Symmetry
Symmetric relation
∀xy ∈ S. (x,y) ∈ R <-> (y,x) ∈ R
A binary relation R over a set S is symmetric if it holds for all x and y in S that x is R-related to y iff y is related to x.
Is a relation symmetric judging only the relation set (of ordered pairs), or wrt the co/domain and rel set?! That is, does symmetry forces elements of co/domain into the relation?! For example, if the set is S={1,2,3} and the relation is on S², but the relation is empty - is it symmetric?! What about if R = {(1,2),(2,1)} -- is it symmetric then?! Or is it only symmetric if is R = {(1,2),(2,1), (1,3),(3,1), (2,3),(3,2)} ?! That is, total reflexive closure?!
No, I think rel dosn't force it. It's just: if the rel set of ord pairs has (a,b) then it better have (b,a); but it's still symmetric if it has neither.
Example
the empty set is vacuously symeetric
the relation R={(1,2),(2,1),(3,2),(2,3)} on set A={1,2,3} is symmetric.
is-blood-relative-of is a symmetric relation, because x is a blood relative of y iff y is a blood relative of x.
To determine any property of some relation, we need to know:
the domain set
the codomain set
the set of ordered pairs that constitutes the relation
Knowing just the relation set (the set of ord pairs) doesn't mean much unless we know the domain and codomain. For example, the empty relation can be established between any two sets at all. To determine if the relation is symmetric, we need to consider each element (x,y) and check if its opposite (y,x) is also an element in the relation set; but, if the symmetric relation doesn't mean that every element in the domain must be the first component of the ord pairs in relation set, e.g. the relation R={(1,2),(2,1)} on set A={1,2,3} is symmetric even though not all elements are negaged in the relation.

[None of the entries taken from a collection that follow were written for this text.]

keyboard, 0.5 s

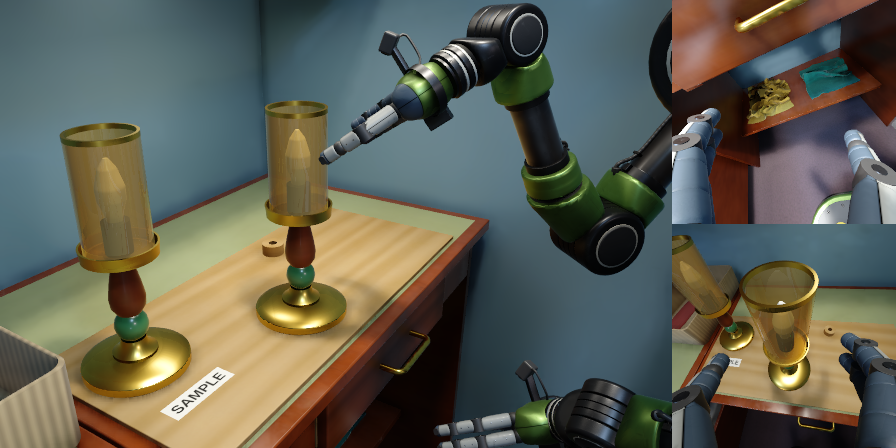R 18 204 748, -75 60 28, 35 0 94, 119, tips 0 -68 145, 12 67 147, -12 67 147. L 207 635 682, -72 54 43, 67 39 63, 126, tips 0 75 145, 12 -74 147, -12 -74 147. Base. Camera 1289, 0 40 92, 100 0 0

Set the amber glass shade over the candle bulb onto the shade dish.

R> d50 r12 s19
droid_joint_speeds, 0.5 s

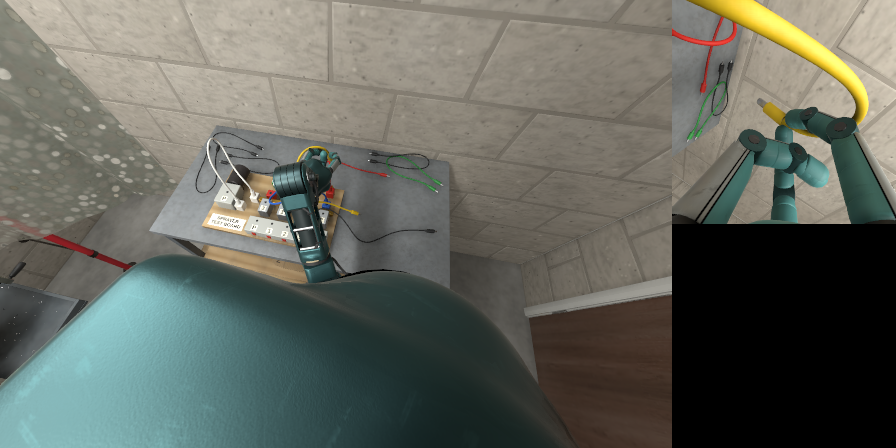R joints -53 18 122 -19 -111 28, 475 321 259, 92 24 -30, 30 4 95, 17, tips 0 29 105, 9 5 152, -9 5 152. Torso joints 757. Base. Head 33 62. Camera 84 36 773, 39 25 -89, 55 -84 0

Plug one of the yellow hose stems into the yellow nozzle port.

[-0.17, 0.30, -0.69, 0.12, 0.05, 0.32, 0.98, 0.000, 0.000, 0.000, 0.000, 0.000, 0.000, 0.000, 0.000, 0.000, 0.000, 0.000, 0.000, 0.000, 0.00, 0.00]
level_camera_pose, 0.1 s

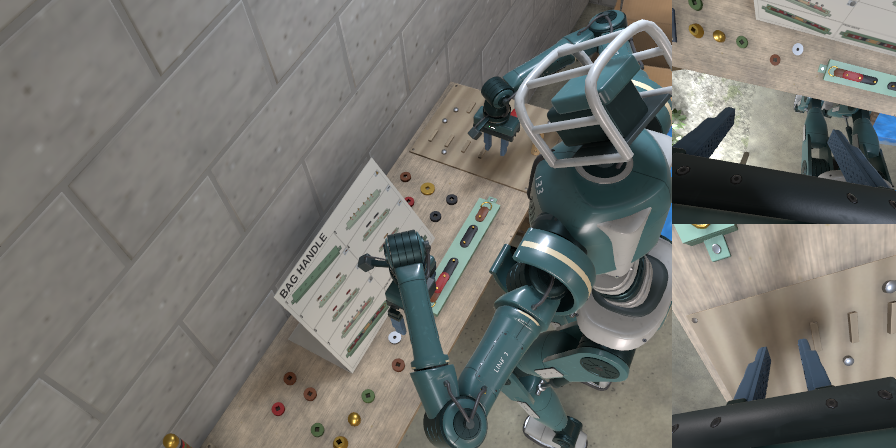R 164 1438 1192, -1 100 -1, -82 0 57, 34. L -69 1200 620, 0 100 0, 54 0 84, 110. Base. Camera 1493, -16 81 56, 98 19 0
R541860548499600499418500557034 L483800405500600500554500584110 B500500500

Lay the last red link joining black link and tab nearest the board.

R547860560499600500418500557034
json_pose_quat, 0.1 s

The axioms just says that if there is an element (a,b) then there must also be an element (b,a), or the relation is not symmetric. So, if (a,b) and (b,a) coudld be the elements of a relation but both are not, that relation can still be symmetric; the empty relation is symmetric regardless of the domain and codomain sets.

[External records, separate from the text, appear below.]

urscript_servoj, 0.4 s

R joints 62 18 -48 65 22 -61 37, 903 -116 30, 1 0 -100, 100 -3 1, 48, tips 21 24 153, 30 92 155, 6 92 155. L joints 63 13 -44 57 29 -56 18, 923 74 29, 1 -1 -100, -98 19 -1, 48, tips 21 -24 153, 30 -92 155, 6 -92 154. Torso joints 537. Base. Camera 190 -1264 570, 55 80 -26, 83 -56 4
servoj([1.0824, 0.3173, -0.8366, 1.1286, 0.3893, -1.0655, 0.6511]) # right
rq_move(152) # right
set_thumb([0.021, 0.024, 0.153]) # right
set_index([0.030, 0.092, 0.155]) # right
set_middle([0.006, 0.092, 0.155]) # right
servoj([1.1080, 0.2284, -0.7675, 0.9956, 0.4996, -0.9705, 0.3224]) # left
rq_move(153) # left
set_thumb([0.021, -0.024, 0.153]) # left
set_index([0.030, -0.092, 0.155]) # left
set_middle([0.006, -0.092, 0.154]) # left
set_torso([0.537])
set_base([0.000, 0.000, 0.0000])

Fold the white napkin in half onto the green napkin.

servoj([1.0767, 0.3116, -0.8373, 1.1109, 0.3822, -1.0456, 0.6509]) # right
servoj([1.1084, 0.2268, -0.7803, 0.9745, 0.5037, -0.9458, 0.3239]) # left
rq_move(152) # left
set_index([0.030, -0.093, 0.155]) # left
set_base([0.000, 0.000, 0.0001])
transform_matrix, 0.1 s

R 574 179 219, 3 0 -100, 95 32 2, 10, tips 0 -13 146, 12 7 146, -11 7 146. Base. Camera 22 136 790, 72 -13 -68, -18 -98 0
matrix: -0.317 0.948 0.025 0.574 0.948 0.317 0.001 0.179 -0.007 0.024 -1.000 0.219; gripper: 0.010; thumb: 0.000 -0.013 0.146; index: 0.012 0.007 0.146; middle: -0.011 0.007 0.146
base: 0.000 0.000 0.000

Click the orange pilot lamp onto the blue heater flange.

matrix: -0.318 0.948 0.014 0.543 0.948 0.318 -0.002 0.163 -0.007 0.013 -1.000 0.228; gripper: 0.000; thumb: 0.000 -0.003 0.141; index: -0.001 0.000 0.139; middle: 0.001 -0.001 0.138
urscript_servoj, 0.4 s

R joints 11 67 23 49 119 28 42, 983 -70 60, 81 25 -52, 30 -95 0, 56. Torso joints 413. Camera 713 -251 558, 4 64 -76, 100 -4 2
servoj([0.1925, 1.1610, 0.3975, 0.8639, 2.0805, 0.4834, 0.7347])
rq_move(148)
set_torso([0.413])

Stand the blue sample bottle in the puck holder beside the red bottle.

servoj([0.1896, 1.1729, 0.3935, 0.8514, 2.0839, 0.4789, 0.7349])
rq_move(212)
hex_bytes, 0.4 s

If Rᵗ represents the converse of R, then R is symmetric iff R = Rᵗ
Asymmetric
(x,y) ∈ R ∧ (y,x) ∈ R <-> x ≠ y
A relation is asymmetric if and only if it is both anti-symmetric and irreflexive. For example, > is asymmetric, but >= is not.
Antisymmetry
(x,y) ∈ R ∧ (y,x) ∈ R <-> x = y
A relation R ⊆ X² is antisymmetric iff whenever both Rxy and Ryx, then x = y. For example, >= is anti-symmetric; so is >, but vacuously (the condition is always false).
A relation R on set A is called Anti-Symmetric if xRy and yRx implies x = y ∀x ∈ A and ∀y ∈ A.
Example
The relation R={(x,y) → N | x≤y } is anti-symmetric since x≤y and y≤x implies x=y.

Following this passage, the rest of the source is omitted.